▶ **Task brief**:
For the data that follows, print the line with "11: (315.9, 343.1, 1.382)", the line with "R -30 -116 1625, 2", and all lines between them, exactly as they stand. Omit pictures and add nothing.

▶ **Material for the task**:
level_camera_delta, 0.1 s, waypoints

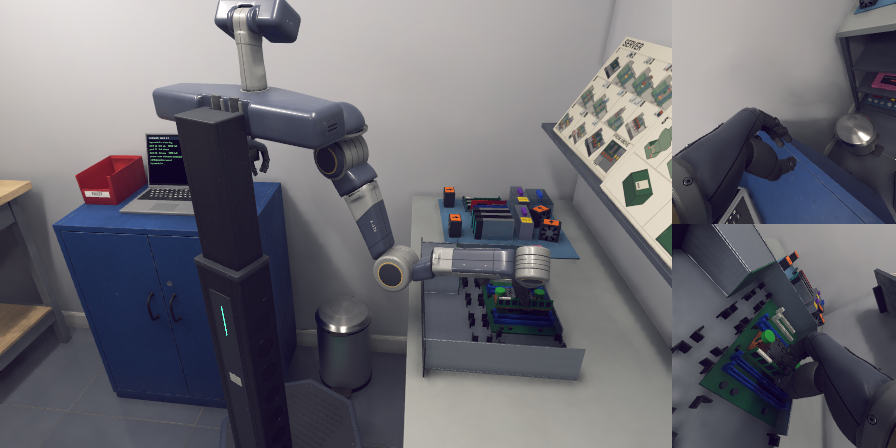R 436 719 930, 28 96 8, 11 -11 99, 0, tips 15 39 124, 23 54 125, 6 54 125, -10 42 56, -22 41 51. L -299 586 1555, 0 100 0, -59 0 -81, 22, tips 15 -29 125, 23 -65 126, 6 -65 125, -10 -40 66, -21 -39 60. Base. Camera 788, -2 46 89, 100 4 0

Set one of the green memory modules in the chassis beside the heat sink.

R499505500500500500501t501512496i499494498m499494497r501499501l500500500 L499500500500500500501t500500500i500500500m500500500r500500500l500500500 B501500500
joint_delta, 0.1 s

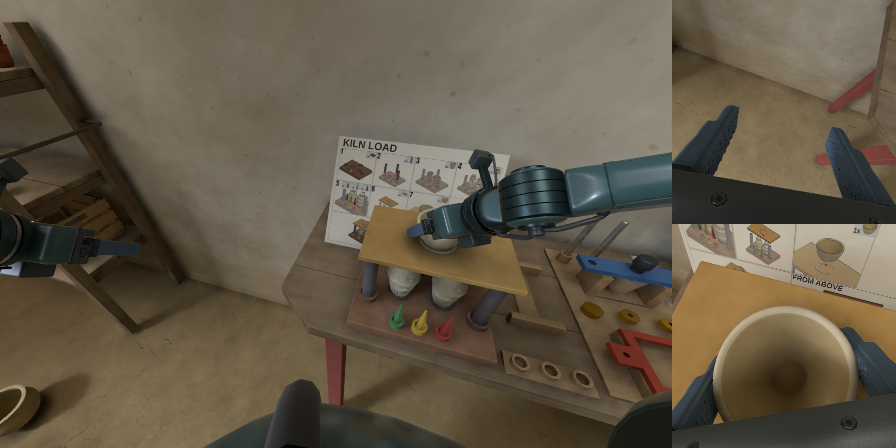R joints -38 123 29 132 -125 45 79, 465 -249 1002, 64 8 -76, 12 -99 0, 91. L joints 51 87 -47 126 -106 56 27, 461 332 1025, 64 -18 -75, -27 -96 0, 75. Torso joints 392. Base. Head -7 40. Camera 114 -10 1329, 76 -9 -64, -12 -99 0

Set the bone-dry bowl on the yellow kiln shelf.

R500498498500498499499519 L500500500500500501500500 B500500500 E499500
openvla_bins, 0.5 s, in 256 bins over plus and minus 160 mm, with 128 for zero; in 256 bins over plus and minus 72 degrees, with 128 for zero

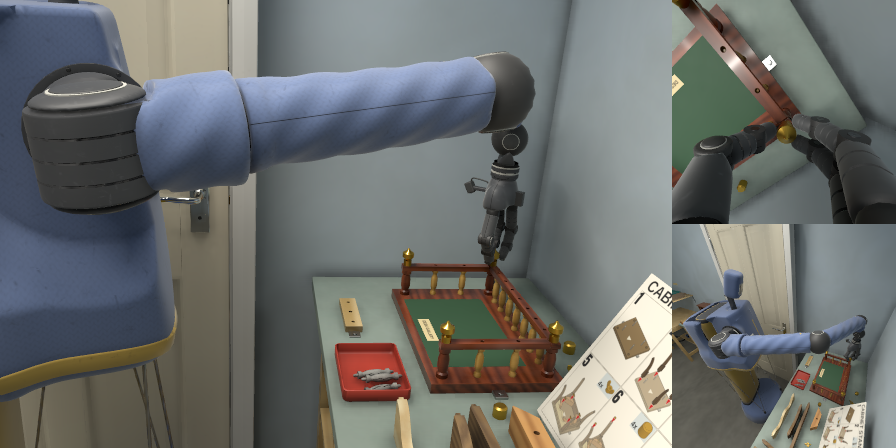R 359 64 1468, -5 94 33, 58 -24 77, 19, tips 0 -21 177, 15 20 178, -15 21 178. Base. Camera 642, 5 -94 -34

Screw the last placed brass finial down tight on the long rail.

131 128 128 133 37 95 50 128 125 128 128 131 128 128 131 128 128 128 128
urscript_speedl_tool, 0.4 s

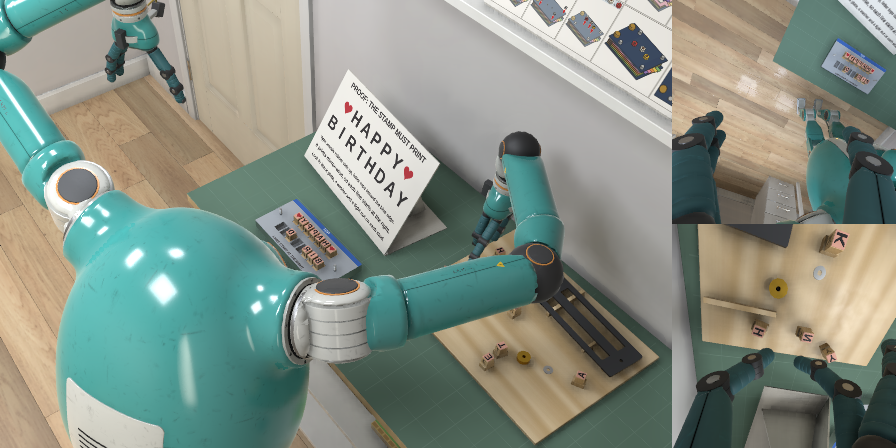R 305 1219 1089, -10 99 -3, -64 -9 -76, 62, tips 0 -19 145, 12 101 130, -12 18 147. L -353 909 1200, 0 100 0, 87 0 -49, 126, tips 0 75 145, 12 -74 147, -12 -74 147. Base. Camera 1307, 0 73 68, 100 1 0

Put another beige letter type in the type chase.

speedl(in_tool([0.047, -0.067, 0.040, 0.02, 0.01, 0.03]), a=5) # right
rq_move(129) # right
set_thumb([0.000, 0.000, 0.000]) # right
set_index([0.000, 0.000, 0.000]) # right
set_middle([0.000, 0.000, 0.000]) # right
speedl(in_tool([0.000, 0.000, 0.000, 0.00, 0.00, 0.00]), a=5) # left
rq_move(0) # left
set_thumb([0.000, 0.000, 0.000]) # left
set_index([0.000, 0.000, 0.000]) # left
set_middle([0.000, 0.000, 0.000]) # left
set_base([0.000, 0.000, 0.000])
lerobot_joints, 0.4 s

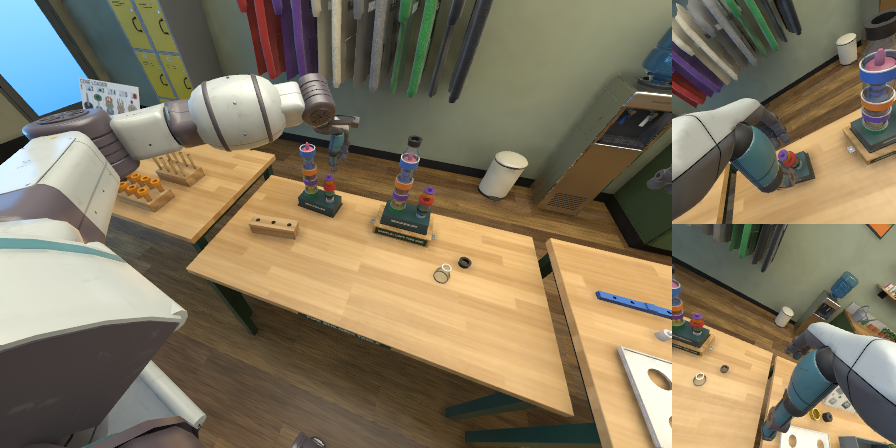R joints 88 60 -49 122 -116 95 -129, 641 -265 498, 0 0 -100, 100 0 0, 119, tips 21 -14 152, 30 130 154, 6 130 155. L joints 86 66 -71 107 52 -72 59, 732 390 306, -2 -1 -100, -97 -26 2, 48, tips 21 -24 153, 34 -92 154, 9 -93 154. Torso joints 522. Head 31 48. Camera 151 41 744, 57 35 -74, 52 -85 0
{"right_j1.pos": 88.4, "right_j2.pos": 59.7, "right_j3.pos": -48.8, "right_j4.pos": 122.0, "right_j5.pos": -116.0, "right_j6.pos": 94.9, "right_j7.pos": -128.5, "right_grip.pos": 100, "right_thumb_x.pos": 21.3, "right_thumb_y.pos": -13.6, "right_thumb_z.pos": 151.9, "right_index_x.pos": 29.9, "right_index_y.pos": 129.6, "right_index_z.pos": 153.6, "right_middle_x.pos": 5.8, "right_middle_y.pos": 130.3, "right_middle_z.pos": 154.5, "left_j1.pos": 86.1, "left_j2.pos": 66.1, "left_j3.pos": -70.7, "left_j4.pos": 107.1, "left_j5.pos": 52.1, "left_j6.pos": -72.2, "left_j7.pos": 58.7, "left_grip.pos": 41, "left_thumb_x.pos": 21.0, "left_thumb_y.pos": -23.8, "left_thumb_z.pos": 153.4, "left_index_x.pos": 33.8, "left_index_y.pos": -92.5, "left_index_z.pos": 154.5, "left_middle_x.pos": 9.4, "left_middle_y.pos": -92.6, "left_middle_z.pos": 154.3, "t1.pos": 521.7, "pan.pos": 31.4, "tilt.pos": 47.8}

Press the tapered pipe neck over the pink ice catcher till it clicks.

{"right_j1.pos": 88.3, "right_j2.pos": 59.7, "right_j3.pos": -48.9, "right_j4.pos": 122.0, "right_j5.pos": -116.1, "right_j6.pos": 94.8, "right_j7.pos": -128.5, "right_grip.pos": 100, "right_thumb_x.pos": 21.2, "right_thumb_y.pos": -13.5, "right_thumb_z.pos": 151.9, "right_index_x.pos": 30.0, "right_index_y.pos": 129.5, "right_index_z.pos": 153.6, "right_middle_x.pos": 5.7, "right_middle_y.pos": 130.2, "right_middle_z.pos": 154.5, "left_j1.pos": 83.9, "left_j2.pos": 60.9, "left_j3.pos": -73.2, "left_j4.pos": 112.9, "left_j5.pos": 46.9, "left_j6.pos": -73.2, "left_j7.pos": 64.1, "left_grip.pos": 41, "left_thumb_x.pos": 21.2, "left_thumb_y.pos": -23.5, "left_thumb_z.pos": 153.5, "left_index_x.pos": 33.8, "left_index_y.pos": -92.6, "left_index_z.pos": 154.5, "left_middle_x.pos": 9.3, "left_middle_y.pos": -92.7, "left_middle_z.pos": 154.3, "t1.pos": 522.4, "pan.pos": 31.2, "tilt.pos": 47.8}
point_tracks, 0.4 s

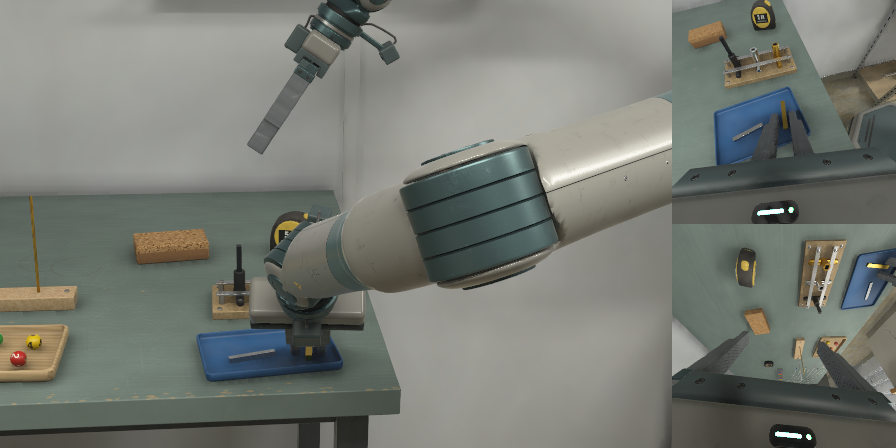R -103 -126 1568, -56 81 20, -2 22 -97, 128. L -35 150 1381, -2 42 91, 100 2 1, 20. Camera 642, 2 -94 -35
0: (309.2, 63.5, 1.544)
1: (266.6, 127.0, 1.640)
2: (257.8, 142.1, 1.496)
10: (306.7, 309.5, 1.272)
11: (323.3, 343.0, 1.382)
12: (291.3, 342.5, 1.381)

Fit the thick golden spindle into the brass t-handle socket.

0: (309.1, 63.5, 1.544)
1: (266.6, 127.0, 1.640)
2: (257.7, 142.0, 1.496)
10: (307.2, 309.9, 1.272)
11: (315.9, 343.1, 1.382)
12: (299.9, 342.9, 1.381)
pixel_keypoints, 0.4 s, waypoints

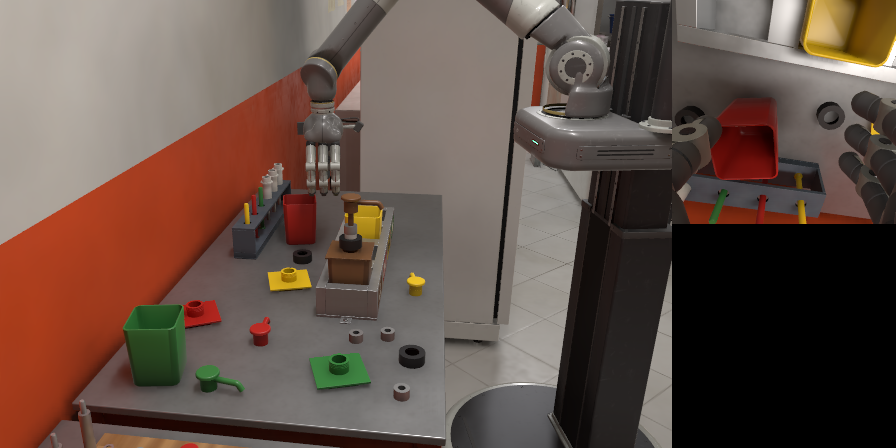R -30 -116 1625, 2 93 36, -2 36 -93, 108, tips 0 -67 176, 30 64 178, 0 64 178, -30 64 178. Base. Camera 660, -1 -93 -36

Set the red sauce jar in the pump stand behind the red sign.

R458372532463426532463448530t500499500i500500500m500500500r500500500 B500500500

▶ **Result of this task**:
11: (315.9, 343.1, 1.382)
12: (299.9, 342.9, 1.381)
pixel_keypoints, 0.4 s, waypoints

R -30 -116 1625, 2 93 36, -2 36 -93, 108, tips 0 -67 176, 30 64 178, 0 64 178, -30 64 178. Base. Camera 660, -1 -93 -36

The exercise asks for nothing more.